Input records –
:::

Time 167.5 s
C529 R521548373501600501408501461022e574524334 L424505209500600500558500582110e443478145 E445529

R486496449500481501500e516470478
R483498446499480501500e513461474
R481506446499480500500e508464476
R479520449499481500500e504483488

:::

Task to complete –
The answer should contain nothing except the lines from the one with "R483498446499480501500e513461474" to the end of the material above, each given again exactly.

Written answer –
R483498446499480501500e513461474
R481506446499480500500e508464476
R479520449499481500500e504483488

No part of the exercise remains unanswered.